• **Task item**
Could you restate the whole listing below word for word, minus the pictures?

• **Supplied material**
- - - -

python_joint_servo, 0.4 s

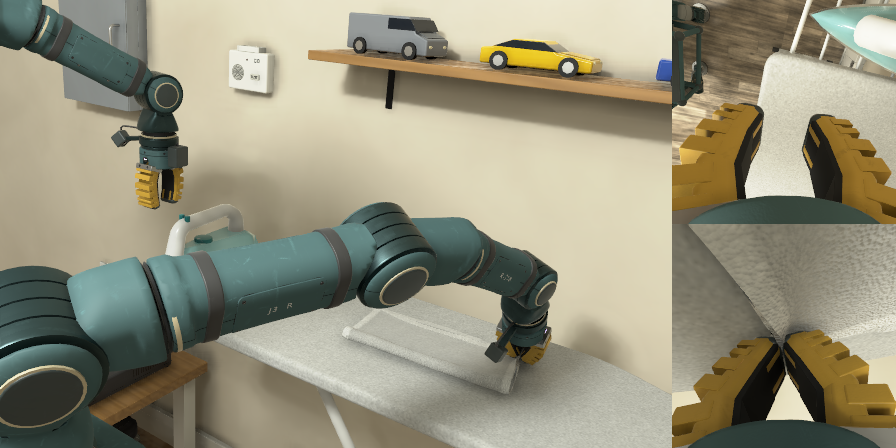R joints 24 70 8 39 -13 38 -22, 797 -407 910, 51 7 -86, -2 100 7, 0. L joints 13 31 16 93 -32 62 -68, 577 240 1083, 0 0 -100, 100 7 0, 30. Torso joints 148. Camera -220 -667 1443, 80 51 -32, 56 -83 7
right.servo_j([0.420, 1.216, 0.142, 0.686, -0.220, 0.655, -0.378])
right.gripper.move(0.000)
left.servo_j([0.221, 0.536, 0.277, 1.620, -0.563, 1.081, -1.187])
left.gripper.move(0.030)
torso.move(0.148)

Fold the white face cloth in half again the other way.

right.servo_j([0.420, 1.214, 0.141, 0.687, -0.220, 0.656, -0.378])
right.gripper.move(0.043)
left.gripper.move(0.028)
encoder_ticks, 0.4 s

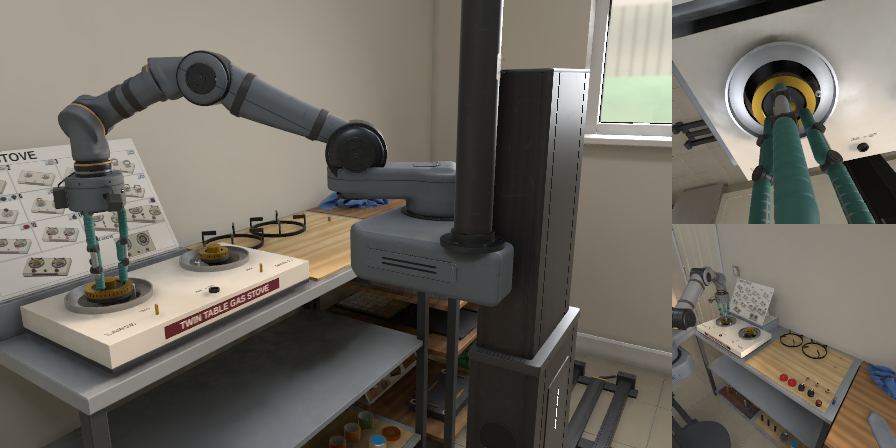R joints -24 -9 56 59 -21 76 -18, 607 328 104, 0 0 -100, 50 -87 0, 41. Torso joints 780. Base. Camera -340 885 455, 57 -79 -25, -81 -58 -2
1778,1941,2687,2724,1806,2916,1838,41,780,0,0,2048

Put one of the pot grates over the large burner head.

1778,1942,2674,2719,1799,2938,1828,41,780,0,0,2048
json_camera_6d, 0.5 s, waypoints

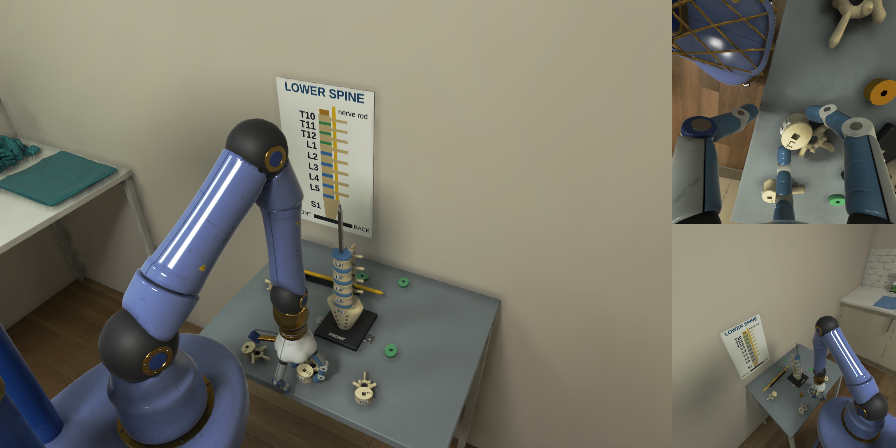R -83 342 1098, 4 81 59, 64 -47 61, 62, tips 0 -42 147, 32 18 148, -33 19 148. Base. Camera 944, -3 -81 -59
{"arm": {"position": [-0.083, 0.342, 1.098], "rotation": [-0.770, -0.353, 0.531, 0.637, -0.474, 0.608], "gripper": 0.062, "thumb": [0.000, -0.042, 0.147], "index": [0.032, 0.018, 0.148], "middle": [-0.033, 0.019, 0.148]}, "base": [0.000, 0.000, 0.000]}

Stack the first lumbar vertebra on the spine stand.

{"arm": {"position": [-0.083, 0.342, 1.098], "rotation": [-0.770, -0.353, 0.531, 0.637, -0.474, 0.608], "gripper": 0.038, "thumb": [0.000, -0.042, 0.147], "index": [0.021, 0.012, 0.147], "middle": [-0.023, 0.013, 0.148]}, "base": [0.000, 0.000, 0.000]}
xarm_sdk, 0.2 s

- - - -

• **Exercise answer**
python_joint_servo, 0.4 s

R joints 24 70 8 39 -13 38 -22, 797 -407 910, 51 7 -86, -2 100 7, 0. L joints 13 31 16 93 -32 62 -68, 577 240 1083, 0 0 -100, 100 7 0, 30. Torso joints 148. Camera -220 -667 1443, 80 51 -32, 56 -83 7
right.servo_j([0.420, 1.216, 0.142, 0.686, -0.220, 0.655, -0.378])
right.gripper.move(0.000)
left.servo_j([0.221, 0.536, 0.277, 1.620, -0.563, 1.081, -1.187])
left.gripper.move(0.030)
torso.move(0.148)

Fold the white face cloth in half again the other way.

right.servo_j([0.420, 1.214, 0.141, 0.687, -0.220, 0.656, -0.378])
right.gripper.move(0.043)
left.gripper.move(0.028)
encoder_ticks, 0.4 s

R joints -24 -9 56 59 -21 76 -18, 607 328 104, 0 0 -100, 50 -87 0, 41. Torso joints 780. Base. Camera -340 885 455, 57 -79 -25, -81 -58 -2
1778,1941,2687,2724,1806,2916,1838,41,780,0,0,2048

Put one of the pot grates over the large burner head.

1778,1942,2674,2719,1799,2938,1828,41,780,0,0,2048
json_camera_6d, 0.5 s, waypoints

R -83 342 1098, 4 81 59, 64 -47 61, 62, tips 0 -42 147, 32 18 148, -33 19 148. Base. Camera 944, -3 -81 -59
{"arm": {"position": [-0.083, 0.342, 1.098], "rotation": [-0.770, -0.353, 0.531, 0.637, -0.474, 0.608], "gripper": 0.062, "thumb": [0.000, -0.042, 0.147], "index": [0.032, 0.018, 0.148], "middle": [-0.033, 0.019, 0.148]}, "base": [0.000, 0.000, 0.000]}

Stack the first lumbar vertebra on the spine stand.

{"arm": {"position": [-0.083, 0.342, 1.098], "rotation": [-0.770, -0.353, 0.531, 0.637, -0.474, 0.608], "gripper": 0.038, "thumb": [0.000, -0.042, 0.147], "index": [0.021, 0.012, 0.147], "middle": [-0.023, 0.013, 0.148]}, "base": [0.000, 0.000, 0.000]}
xarm_sdk, 0.2 s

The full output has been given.